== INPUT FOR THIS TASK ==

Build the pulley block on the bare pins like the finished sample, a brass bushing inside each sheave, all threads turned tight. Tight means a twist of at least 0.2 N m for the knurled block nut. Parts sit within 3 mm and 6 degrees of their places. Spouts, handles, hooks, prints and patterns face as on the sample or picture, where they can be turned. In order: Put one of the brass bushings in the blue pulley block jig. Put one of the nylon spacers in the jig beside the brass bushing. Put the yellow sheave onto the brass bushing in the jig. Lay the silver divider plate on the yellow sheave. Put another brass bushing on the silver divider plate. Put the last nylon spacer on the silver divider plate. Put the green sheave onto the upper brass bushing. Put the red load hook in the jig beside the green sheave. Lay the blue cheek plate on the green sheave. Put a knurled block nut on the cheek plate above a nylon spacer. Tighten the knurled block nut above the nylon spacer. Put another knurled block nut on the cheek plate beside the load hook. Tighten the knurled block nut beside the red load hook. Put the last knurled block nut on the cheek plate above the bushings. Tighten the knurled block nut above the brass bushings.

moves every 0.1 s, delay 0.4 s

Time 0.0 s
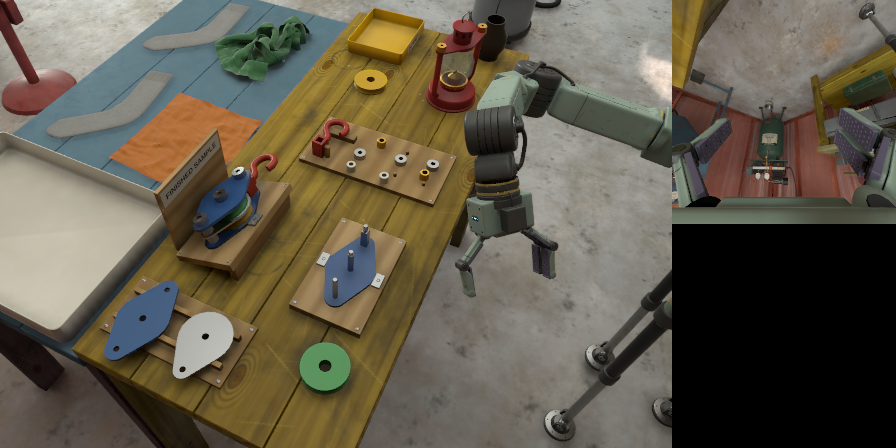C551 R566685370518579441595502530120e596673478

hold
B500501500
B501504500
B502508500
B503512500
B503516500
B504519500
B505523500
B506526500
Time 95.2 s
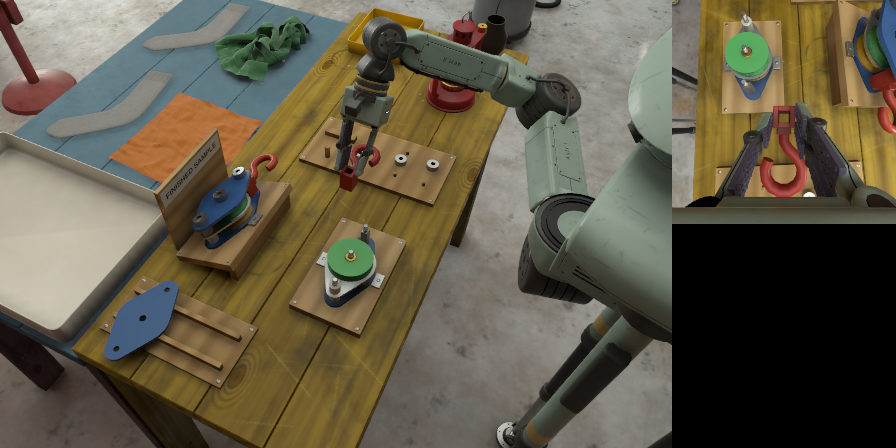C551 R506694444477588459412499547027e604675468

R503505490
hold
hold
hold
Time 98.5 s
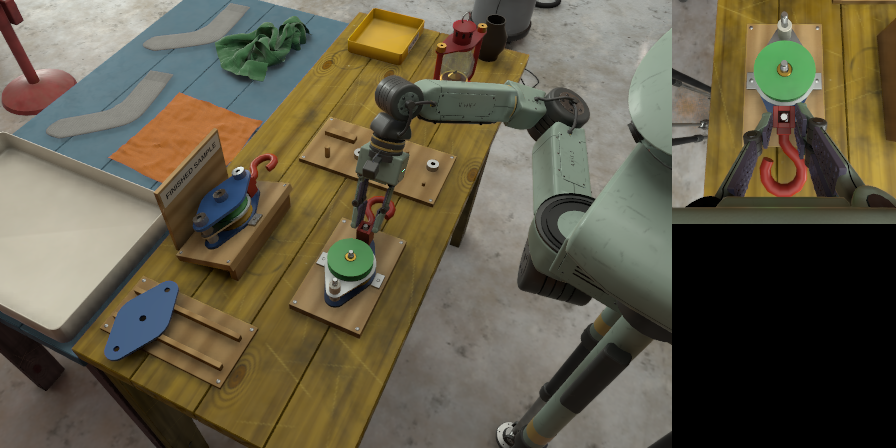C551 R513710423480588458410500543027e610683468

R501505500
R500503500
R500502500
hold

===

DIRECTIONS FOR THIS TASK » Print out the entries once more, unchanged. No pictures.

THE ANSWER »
Build the pulley block on the bare pins like the finished sample, a brass bushing inside each sheave, all threads turned tight. Tight means a twist of at least 0.2 N m for the knurled block nut. Parts sit within 3 mm and 6 degrees of their places. Spouts, handles, hooks, prints and patterns face as on the sample or picture, where they can be turned. In order: Put one of the brass bushings in the blue pulley block jig. Put one of the nylon spacers in the jig beside the brass bushing. Put the yellow sheave onto the brass bushing in the jig. Lay the silver divider plate on the yellow sheave. Put another brass bushing on the silver divider plate. Put the last nylon spacer on the silver divider plate. Put the green sheave onto the upper brass bushing. Put the red load hook in the jig beside the green sheave. Lay the blue cheek plate on the green sheave. Put a knurled block nut on the cheek plate above a nylon spacer. Tighten the knurled block nut above the nylon spacer. Put another knurled block nut on the cheek plate beside the load hook. Tighten the knurled block nut beside the red load hook. Put the last knurled block nut on the cheek plate above the bushings. Tighten the knurled block nut above the brass bushings.

moves every 0.1 s, delay 0.4 s

Time 0.0 s
C551 R566685370518579441595502530120e596673478

hold
B500501500
B501504500
B502508500
B503512500
B503516500
B504519500
B505523500
B506526500
Time 95.2 s
C551 R506694444477588459412499547027e604675468

R503505490
hold
hold
hold
Time 98.5 s
C551 R513710423480588458410500543027e610683468

R501505500
R500503500
R500502500
hold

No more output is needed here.